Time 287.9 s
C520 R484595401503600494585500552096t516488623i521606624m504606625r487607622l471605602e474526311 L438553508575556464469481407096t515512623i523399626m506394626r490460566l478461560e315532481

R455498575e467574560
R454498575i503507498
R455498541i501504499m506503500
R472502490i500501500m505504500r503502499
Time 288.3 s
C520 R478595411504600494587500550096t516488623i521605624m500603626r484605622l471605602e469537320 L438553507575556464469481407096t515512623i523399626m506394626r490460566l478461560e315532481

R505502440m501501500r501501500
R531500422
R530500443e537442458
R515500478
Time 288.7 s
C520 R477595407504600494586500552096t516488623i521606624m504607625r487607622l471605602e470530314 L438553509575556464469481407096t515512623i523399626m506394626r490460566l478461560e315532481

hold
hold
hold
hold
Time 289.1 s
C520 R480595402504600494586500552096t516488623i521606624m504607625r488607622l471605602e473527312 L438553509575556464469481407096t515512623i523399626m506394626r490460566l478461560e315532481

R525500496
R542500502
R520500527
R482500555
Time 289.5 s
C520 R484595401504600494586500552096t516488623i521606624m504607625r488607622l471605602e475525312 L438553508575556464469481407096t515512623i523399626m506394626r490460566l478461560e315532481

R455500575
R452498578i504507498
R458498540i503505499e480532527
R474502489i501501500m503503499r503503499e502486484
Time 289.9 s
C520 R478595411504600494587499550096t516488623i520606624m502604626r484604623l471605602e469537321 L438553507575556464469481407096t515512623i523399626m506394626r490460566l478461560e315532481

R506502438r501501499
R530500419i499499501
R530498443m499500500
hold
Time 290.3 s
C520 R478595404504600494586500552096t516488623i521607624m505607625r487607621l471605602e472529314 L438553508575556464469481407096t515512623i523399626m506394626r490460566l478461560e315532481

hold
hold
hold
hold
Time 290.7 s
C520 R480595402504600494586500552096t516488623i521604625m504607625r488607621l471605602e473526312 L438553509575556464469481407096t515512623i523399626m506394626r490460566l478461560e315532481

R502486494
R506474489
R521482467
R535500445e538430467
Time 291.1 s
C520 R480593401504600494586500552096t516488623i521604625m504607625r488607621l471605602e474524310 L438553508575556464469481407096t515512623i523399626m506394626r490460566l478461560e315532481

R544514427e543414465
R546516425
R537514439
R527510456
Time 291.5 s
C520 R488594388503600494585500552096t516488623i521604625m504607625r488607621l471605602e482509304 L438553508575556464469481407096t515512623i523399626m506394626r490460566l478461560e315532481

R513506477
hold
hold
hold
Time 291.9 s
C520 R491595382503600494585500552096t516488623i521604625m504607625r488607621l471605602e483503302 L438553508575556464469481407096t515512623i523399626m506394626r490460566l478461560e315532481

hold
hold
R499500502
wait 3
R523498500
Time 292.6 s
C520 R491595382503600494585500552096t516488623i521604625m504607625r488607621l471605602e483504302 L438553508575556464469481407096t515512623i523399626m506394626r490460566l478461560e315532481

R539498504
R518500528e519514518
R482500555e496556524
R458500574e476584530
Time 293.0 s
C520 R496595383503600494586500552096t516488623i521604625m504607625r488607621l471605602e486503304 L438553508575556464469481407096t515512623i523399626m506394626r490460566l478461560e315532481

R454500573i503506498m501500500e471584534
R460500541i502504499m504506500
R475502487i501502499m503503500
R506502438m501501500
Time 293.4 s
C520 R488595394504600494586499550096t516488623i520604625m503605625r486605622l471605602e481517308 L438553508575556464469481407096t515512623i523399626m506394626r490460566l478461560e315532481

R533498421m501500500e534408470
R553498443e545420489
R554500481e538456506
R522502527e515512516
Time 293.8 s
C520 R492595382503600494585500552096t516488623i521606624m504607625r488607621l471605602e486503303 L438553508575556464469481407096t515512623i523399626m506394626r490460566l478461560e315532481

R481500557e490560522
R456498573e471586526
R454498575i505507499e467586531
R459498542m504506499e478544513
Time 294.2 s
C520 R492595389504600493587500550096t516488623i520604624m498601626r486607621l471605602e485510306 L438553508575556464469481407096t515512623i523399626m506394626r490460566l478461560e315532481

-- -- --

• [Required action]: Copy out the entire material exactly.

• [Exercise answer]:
Time 287.9 s
C520 R484595401503600494585500552096t516488623i521606624m504606625r487607622l471605602e474526311 L438553508575556464469481407096t515512623i523399626m506394626r490460566l478461560e315532481

R455498575e467574560
R454498575i503507498
R455498541i501504499m506503500
R472502490i500501500m505504500r503502499
Time 288.3 s
C520 R478595411504600494587500550096t516488623i521605624m500603626r484605622l471605602e469537320 L438553507575556464469481407096t515512623i523399626m506394626r490460566l478461560e315532481

R505502440m501501500r501501500
R531500422
R530500443e537442458
R515500478
Time 288.7 s
C520 R477595407504600494586500552096t516488623i521606624m504607625r487607622l471605602e470530314 L438553509575556464469481407096t515512623i523399626m506394626r490460566l478461560e315532481

hold
hold
hold
hold
Time 289.1 s
C520 R480595402504600494586500552096t516488623i521606624m504607625r488607622l471605602e473527312 L438553509575556464469481407096t515512623i523399626m506394626r490460566l478461560e315532481

R525500496
R542500502
R520500527
R482500555
Time 289.5 s
C520 R484595401504600494586500552096t516488623i521606624m504607625r488607622l471605602e475525312 L438553508575556464469481407096t515512623i523399626m506394626r490460566l478461560e315532481

R455500575
R452498578i504507498
R458498540i503505499e480532527
R474502489i501501500m503503499r503503499e502486484
Time 289.9 s
C520 R478595411504600494587499550096t516488623i520606624m502604626r484604623l471605602e469537321 L438553507575556464469481407096t515512623i523399626m506394626r490460566l478461560e315532481

R506502438r501501499
R530500419i499499501
R530498443m499500500
hold
Time 290.3 s
C520 R478595404504600494586500552096t516488623i521607624m505607625r487607621l471605602e472529314 L438553508575556464469481407096t515512623i523399626m506394626r490460566l478461560e315532481

hold
hold
hold
hold
Time 290.7 s
C520 R480595402504600494586500552096t516488623i521604625m504607625r488607621l471605602e473526312 L438553509575556464469481407096t515512623i523399626m506394626r490460566l478461560e315532481

R502486494
R506474489
R521482467
R535500445e538430467
Time 291.1 s
C520 R480593401504600494586500552096t516488623i521604625m504607625r488607621l471605602e474524310 L438553508575556464469481407096t515512623i523399626m506394626r490460566l478461560e315532481

R544514427e543414465
R546516425
R537514439
R527510456
Time 291.5 s
C520 R488594388503600494585500552096t516488623i521604625m504607625r488607621l471605602e482509304 L438553508575556464469481407096t515512623i523399626m506394626r490460566l478461560e315532481

R513506477
hold
hold
hold
Time 291.9 s
C520 R491595382503600494585500552096t516488623i521604625m504607625r488607621l471605602e483503302 L438553508575556464469481407096t515512623i523399626m506394626r490460566l478461560e315532481

hold
hold
R499500502
wait 3
R523498500
Time 292.6 s
C520 R491595382503600494585500552096t516488623i521604625m504607625r488607621l471605602e483504302 L438553508575556464469481407096t515512623i523399626m506394626r490460566l478461560e315532481

R539498504
R518500528e519514518
R482500555e496556524
R458500574e476584530
Time 293.0 s
C520 R496595383503600494586500552096t516488623i521604625m504607625r488607621l471605602e486503304 L438553508575556464469481407096t515512623i523399626m506394626r490460566l478461560e315532481

R454500573i503506498m501500500e471584534
R460500541i502504499m504506500
R475502487i501502499m503503500
R506502438m501501500
Time 293.4 s
C520 R488595394504600494586499550096t516488623i520604625m503605625r486605622l471605602e481517308 L438553508575556464469481407096t515512623i523399626m506394626r490460566l478461560e315532481

R533498421m501500500e534408470
R553498443e545420489
R554500481e538456506
R522502527e515512516
Time 293.8 s
C520 R492595382503600494585500552096t516488623i521606624m504607625r488607621l471605602e486503303 L438553508575556464469481407096t515512623i523399626m506394626r490460566l478461560e315532481

R481500557e490560522
R456498573e471586526
R454498575i505507499e467586531
R459498542m504506499e478544513
Time 294.2 s
C520 R492595389504600493587500550096t516488623i520604624m498601626r486607621l471605602e485510306 L438553508575556464469481407096t515512623i523399626m506394626r490460566l478461560e315532481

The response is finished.